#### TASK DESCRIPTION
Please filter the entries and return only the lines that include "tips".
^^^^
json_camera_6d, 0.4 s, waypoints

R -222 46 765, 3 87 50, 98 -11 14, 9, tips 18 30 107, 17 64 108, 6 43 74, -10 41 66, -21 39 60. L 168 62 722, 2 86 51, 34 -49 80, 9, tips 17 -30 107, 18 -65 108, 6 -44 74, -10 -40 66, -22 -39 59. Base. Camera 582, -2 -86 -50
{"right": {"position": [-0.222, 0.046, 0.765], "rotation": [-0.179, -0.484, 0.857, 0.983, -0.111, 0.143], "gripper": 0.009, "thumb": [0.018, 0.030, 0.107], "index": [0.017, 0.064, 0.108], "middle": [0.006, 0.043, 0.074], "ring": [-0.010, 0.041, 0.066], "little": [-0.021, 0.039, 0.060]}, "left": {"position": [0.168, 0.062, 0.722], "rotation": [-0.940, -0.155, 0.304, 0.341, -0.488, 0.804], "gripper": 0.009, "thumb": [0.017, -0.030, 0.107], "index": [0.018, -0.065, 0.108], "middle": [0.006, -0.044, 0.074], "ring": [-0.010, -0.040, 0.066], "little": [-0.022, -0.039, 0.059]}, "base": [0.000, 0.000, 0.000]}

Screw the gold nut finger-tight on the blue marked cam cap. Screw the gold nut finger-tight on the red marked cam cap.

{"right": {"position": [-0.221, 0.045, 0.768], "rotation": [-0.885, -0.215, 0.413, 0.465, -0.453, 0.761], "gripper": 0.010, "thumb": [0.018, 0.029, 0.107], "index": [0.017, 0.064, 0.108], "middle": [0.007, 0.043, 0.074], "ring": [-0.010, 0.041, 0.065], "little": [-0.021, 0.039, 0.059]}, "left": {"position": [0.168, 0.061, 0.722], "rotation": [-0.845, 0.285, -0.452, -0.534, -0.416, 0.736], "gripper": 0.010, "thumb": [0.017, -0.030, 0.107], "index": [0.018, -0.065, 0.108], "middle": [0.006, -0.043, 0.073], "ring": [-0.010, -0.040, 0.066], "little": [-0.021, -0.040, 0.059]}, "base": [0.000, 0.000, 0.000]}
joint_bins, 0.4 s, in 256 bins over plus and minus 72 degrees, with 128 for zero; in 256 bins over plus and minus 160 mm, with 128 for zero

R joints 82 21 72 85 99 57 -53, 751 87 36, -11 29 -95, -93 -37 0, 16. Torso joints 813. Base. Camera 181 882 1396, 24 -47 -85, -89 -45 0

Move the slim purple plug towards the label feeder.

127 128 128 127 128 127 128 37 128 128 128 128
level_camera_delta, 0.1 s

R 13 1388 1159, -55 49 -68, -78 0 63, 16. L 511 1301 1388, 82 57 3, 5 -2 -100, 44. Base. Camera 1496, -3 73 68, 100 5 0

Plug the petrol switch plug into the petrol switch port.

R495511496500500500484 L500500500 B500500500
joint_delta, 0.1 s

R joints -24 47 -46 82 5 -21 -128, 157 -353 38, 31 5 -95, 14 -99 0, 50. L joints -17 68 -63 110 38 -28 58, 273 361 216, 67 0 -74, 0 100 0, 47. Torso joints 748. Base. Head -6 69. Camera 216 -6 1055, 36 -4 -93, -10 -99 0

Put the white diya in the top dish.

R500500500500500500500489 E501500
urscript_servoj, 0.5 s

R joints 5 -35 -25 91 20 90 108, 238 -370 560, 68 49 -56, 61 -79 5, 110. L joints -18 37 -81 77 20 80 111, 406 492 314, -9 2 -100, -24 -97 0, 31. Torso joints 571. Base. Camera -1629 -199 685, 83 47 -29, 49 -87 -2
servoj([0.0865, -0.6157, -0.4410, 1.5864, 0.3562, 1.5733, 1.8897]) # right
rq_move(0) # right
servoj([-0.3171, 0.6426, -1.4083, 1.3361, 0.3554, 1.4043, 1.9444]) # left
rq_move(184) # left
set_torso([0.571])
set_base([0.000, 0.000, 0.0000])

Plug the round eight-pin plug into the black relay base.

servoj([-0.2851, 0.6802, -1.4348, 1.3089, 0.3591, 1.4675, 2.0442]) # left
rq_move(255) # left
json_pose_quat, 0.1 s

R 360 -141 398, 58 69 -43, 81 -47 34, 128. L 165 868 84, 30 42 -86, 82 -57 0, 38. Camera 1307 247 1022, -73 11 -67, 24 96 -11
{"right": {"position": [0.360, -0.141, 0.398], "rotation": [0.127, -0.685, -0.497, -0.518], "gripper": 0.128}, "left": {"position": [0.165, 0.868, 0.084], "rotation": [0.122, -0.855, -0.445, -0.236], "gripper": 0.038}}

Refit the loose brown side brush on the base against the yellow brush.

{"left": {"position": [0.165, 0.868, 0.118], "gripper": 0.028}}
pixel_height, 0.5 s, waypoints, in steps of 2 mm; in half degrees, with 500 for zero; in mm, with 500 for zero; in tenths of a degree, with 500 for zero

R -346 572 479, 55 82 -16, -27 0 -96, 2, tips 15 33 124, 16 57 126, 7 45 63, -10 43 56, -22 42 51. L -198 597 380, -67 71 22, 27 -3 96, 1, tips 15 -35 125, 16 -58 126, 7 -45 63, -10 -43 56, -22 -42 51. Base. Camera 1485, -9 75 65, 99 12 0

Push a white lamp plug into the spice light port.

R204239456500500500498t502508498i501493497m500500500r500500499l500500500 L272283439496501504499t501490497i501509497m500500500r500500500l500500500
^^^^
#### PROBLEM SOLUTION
R -222 46 765, 3 87 50, 98 -11 14, 9, tips 18 30 107, 17 64 108, 6 43 74, -10 41 66, -21 39 60. L 168 62 722, 2 86 51, 34 -49 80, 9, tips 17 -30 107, 18 -65 108, 6 -44 74, -10 -40 66, -22 -39 59. Base. Camera 582, -2 -86 -50
R -346 572 479, 55 82 -16, -27 0 -96, 2, tips 15 33 124, 16 57 126, 7 45 63, -10 43 56, -22 42 51. L -198 597 380, -67 71 22, 27 -3 96, 1, tips 15 -35 125, 16 -58 126, 7 -45 63, -10 -43 56, -22 -42 51. Base. Camera 1485, -9 75 65, 99 12 0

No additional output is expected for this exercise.